Highway 61 Revisited is Bob Dylan's sixth studio album, released in 1965 by Columbia Records. It is Dylan's first album to be recorded entirely with a full rock band, after he experimented with the approach on half of Bringing It All Back Home. It is commonly tagged as documenting the "angry young man" period in Dylan's career, in-between the playfulness of its surrounding albums; many of the songs on Highway 61 are of an accusatory nature and feature rough, loud takes.
Featuring hits and concert staples such as "Like a Rolling Stone", "Desolation Row", and "Ballad of a Thin Man", it is also generally considered to be among the artist's best and most influential efforts. Dylan himself commented, "I'm not gonna be able to make a record better than that one... Highway 61 is just too good. There's a lot of stuff on there that I would listen to."

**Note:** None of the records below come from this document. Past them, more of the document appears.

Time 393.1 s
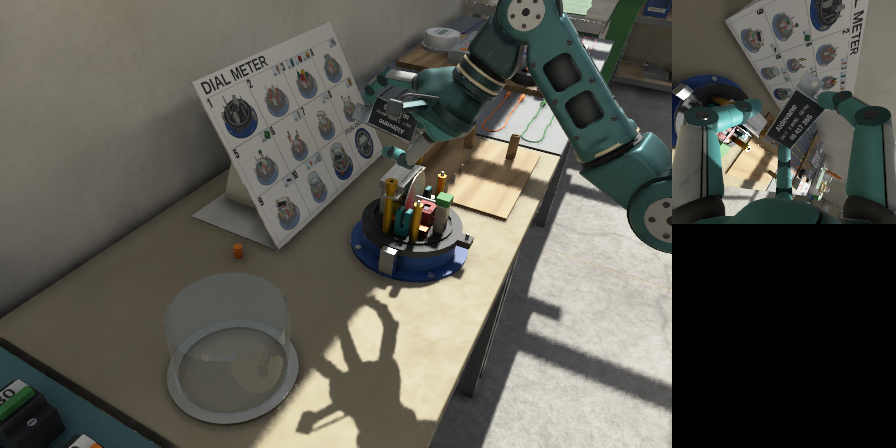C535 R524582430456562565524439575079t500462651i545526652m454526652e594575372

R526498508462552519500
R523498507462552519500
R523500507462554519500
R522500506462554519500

The album peaked at #3 on Billboard's Pop Albums chart and #4 in the UK, while "Like a Rolling Stone" reached #2 on the US Pop Singles chart and #4 in the UK, also receiving the accolade of being placed #1 on Rolling Stone's 500 Greatest Songs of All Time. The album itself was ranked #4 on Rolling Stone's 500 Greatest Albums of All Time.
"A lot of great basic American culture came right up that highway and up that river", Robert Shelton told a BBC interviewer. "And as a teenager Dylan had travelled that way on radio. ... Highway 61 became, I think, to him a symbol of freedom, a symbol of movement, a symbol of independence and a chance to get away from a life he didn't want in Hibbing."

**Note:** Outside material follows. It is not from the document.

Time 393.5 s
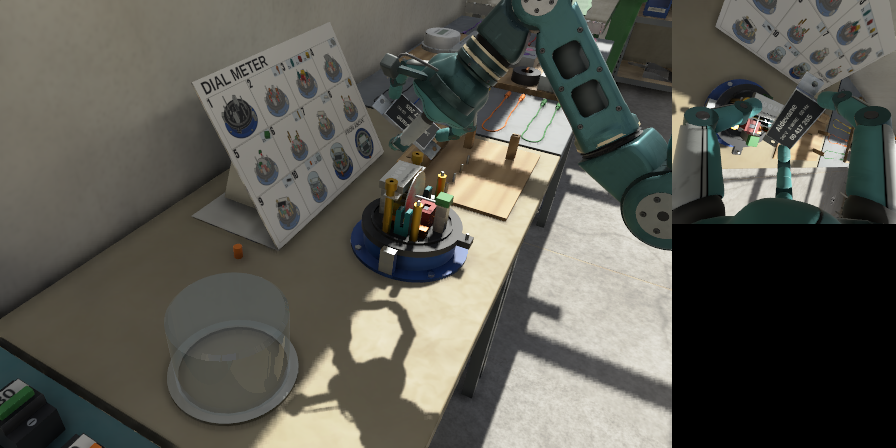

While "Like a Rolling Stone" was completed in mid-June of 1965, the rest of the album was recorded with a different producer, Bob Johnston, in four days of sessions shortly after Dylan's legendary appearance at the 1965 Newport Folk Festival; the sessions also produced Dylan's next single, "Positively 4th Street", not included on the LP.
The second set involved Dylan playing alongside an electric blues band, which met with a mix of cheering and booing from the audience. Dylan left the stage after only three songs. The boos are commonly believed to have come from outraged folk fans whom Dylan had alienated with his electric guitar. An alternative account claims audience members were merely upset by poor sound quality and a surprisingly short set. However, Dylan soon reemerged and sang two much better-received solo acoustic numbers, "It's All Over Now, Baby Blue" and "Mr. Tambourine Man", although his choice of the former has been described as a carefully selected death knell for the kind of consciously sociopolitical, purely acoustic music that the cat-callers were demanding of him, with "New Folk" in the role of "Baby Blue".

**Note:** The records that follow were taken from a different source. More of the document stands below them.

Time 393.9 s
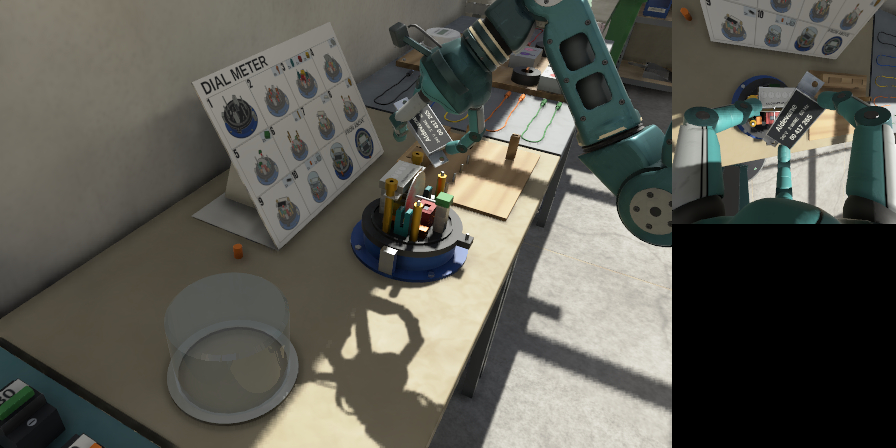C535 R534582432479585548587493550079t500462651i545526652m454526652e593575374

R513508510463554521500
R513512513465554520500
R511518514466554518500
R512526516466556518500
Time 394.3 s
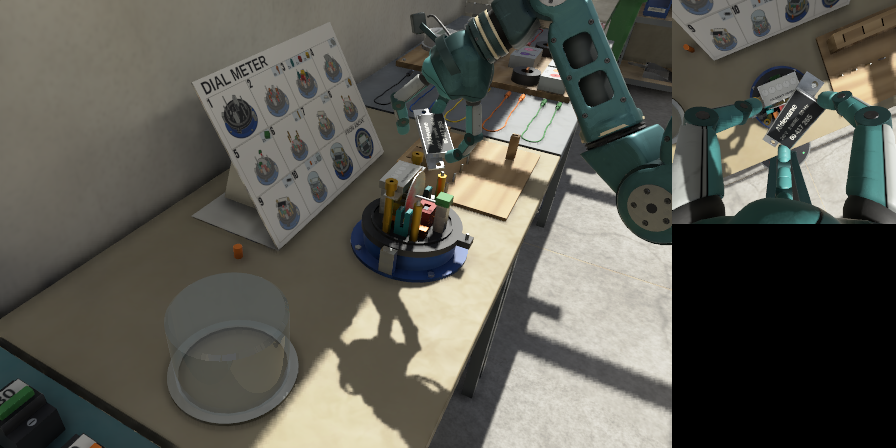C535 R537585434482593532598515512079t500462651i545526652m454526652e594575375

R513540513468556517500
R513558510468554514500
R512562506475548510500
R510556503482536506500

Whatever sparked the crowd's disfavor at Newport, Dylan's new style provoked strong debate amongst the folk music establishment. According to rock journalist Andy Gill, "the old folkies ... were still too busy singing 'The Times They Are A-Changin'' to realize just how much the times had actually changed".
The original twenty-page manuscript has been described by biographer Clinton Heylin as "an ill-formed mass of words whose direction was uncertain." As it was rewritten down to ten pages, "it wasn't called anything," recalled Dylan, "just a rhythm thing on paper, all about my steady hatred, directed at some point that was honest."
When Dylan felt it was ready to record, he and Tom Wilson assembled a band. On lead guitar, Dylan recruited an old acquaintance, Michael Bloomfield, who had met Dylan on a few occasions including jamming with him in Chicago in April 1963. By 1965, he was the lead guitarist in the Paul Butterfield Blues Band, a critically-acclaimed, American blues-rock band. Dylan contacted Bloomfield and invited him to his retreat in Woodstock, New York. "I didn't even have a guitar case," recalled Bloomfield, "I just had my Telecaster. And Bob picked me up at the bus station and took me to this house where he lived ... he taught me these songs, 'Like A Rolling Stone,' and all those songs from Highway 61 Revisited, and he said, 'I don't want you to play any B. B. King-type leads, none of that standard blues, I want you to play something else.' So we fooled around and [I] finally played something he liked ... he was playing in weird keys which he always does, all on the black keys of the piano."
Days later, on June 15 1965, Dylan held a recording session at Columbia's Studio A in New York. In addition to Bloomfield, Dylan and Wilson recruited pianist Frank Owens, bassist Russ Savakus, and drummer Bobby Gregg. Also present was Al Kooper, a young musician invited by Wilson to observe, but who wanted to play guitar on the session. With Bloomfield present, Kooper remained a mere observer.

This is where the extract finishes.